If it was proper XML, ConTeXt would not have problems with it. ConTeXt explicitly has the capability to handle XML files, which your input simply is not. In fact, it is sloppy HTML-esque data that modern webbrowsers happen to be able to handle more or less correctly. It is not valid HTML either, because valid HTML has to be valid SGML, which your input clearly is not.

I agree my input isn’t proper XML, but it is valid SGML. One of the main differences between both is that SGML allows unclosed tags. This is why cases such as this one are corner-cases: https://validator.w3.org/nu/?doc=https%3A%2F%2Fseumasjeltzz.github.io%2FLing.... Since I considered this a corner-case, I thought that a command such as \xmlignore{#1}{head/(meta|link)} would make sense.

...

That said, Tools like xmllint exist for this stuff. Just write a small batch driver file in some scripting language ((power)shell, lua, python, perl, etc.) to preprocess the HTML stuff into clean XML, and you should be fine.

Many thanks for your for your reply again. Maybe all XML handling is way more complex than I originally thought. Many thanks for your help, Pablo

Thangalin

18 May 18 May

3:23 a.m.

...

I wanted to write an introduction on how to typeset XML sources with ConTeXt (at least, in Spanish).

See: https://dave.autonoma.ca/blog/2020/04/11/project-gutenberg-projects/ It's English, but describes a fair amount of what you're probably looking to accomplish, and there are all sorts of free translation services now.

...

One of the main issues I face is to find examples.

See: https://wiki.contextgarden.net/XML https://wiki.contextgarden.net/Getting_Started_with_XML_and_ConTeXt_using_TE... And themes for my text editor, KeenWrite, in particular: https://github.com/DaveJarvis/keenwrite-themes/tree/main/xhtml https://github.com/DaveJarvis/keenwrite-themes/tree/main/tarmes https://github.com/DaveJarvis/keenwrite-themes/tree/main/boschet

...

Maybe all XML handling is way more complex than I originally thought.

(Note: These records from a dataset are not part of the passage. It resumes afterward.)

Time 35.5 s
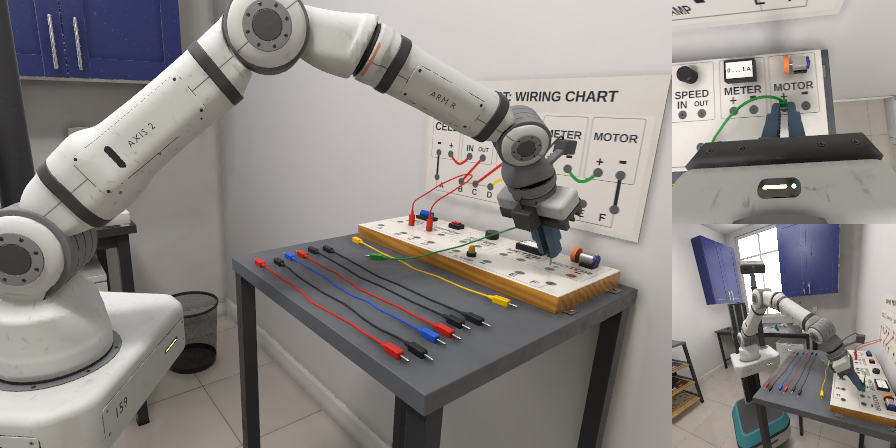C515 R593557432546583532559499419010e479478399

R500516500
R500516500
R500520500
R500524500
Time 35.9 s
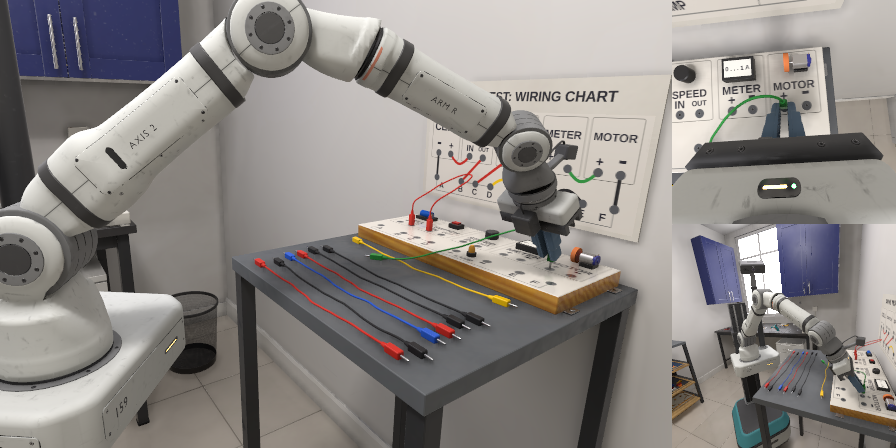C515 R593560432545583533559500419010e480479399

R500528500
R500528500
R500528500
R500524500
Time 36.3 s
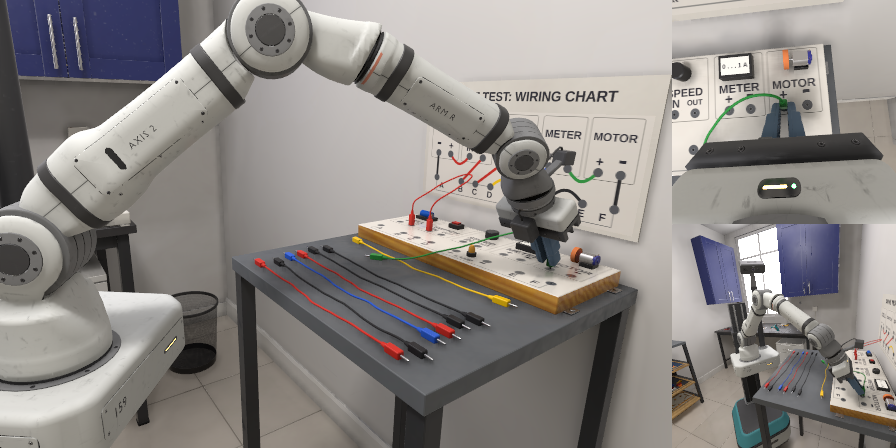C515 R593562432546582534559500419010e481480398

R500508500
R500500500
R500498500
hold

It takes some elbow grease. Conceptually, it's essentially mapping XML elements to xmlsetups, which are used to apply typesetting instructions. Cheers!

Pablo Rodriguez

6 p.m.

On 5/18/22 03:23, Thangalin via ntg-context wrote:

...

[…] I wanted to write an introduction on how to typeset XML sources with ConTeXt (at least, in Spanish).

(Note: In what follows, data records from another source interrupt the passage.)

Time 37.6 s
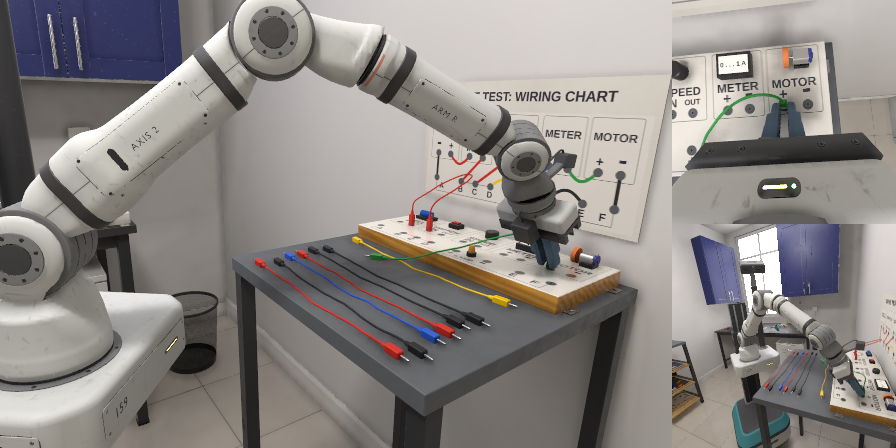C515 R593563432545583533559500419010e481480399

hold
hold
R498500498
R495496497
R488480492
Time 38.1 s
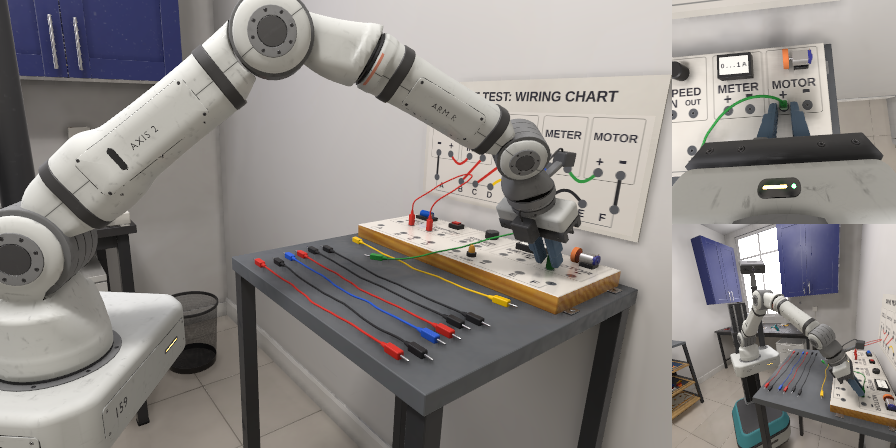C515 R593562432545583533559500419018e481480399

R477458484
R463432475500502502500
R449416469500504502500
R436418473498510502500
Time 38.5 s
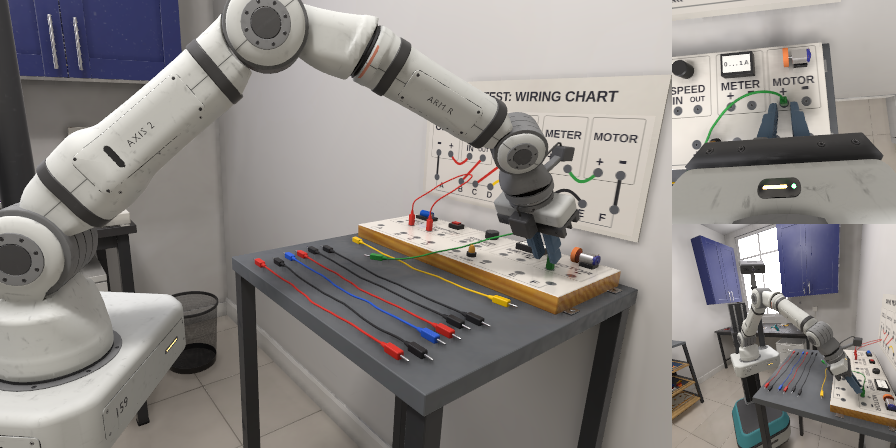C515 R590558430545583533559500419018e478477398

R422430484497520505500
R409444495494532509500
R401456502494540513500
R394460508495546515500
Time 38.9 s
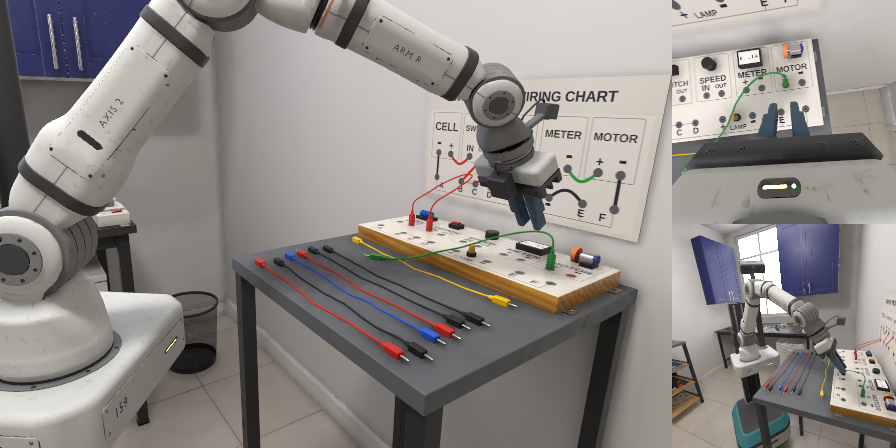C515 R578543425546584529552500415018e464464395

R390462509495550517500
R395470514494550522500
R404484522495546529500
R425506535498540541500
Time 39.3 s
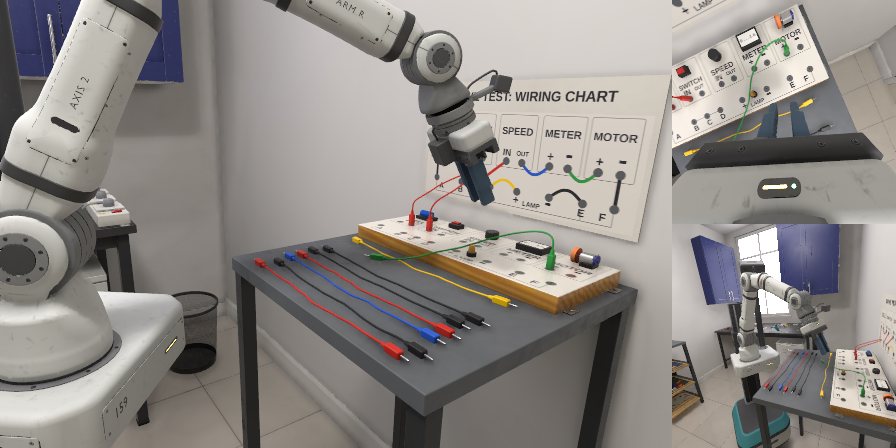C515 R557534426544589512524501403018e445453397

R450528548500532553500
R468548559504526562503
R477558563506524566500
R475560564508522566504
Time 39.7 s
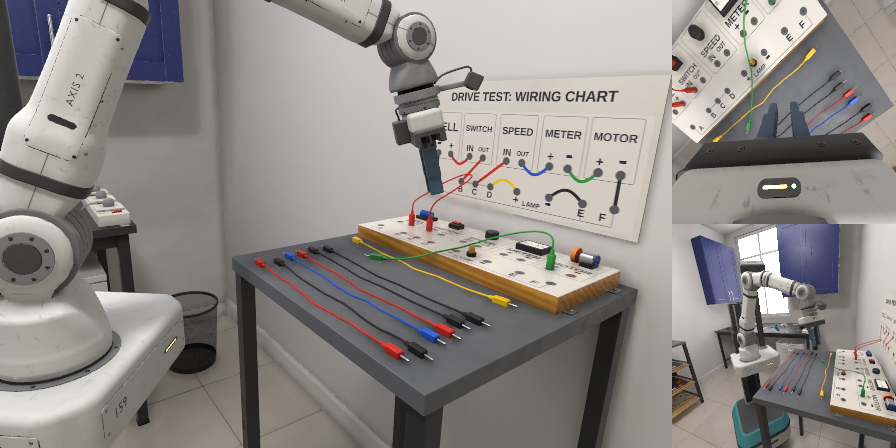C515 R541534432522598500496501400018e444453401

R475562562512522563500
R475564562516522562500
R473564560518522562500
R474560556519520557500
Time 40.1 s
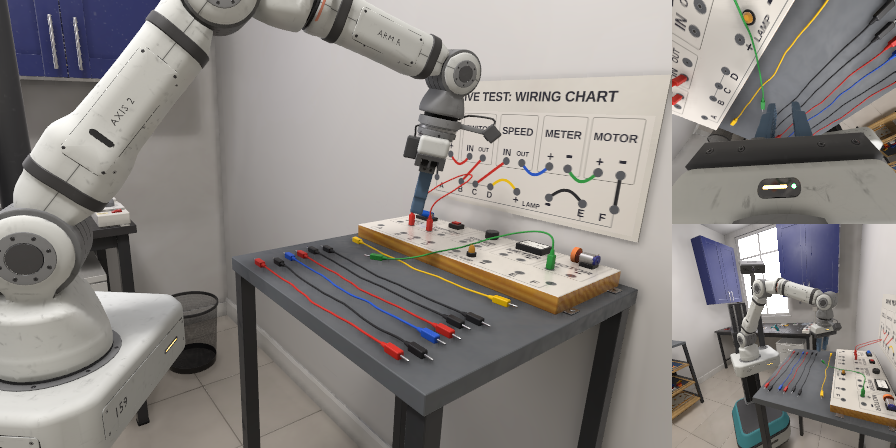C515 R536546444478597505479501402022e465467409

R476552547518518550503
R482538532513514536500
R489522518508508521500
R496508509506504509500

See: https://dave.autonoma.ca/blog/2020/04/11/project-gutenberg-projects/

It's English, but describes a fair amount of what you're probably looking to accomplish, and there are all sorts of free translation services now.

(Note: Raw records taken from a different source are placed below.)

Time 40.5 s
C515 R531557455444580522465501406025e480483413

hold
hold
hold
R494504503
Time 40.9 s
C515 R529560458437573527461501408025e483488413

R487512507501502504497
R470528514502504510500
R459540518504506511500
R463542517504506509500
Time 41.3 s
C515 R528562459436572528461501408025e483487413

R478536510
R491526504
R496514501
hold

Hi Dave, many thanks for your reply. Your introduction clearly states (https://dave.autonoma.ca/blog/2020/04/11/project-gutenberg-projects/#xhtml-t...): Even though ConTeXt can typeset XML documents, we’ll use XSLT—the verbose language only gurus grok without gripes—to convert XHTML into a Markdown document that pandoc can read to produce a native ConTeXt file. I’m afraid I’m interested in typesetting XML documents with ConTeXt. Actually, I have been typesetting XHML documents (generated by pandoc from Markdown sources) for years now. Sorry for having explained myself like crap. I wanted to write an introduction on how to typeset XML sources in ConTeXt. I cannot see how free translation services may be of help here.

...

One of the main issues I face is to find examples.

See:

https://wiki.contextgarden.net/XML https://wiki.contextgarden.net/Getting_Started_with_XML_and_ConTeXt_using_TE...

And themes for my text editor, KeenWrite, in particular:

https://github.com/DaveJarvis/keenwrite-themes/tree/main/xhtml https://github.com/DaveJarvis/keenwrite-themes/tree/main/tarmes https://github.com/DaveJarvis/keenwrite-themes/tree/main/boschet

Sorry for explaining myself so poorly. One of the not irrelevant tasks for me is finding examples of XML code.

...

Maybe all XML handling is way more complex than I originally thought.

It takes some elbow grease. Conceptually, it's essentially mapping XML elements to xmlsetups, which are used to apply typesetting instructions.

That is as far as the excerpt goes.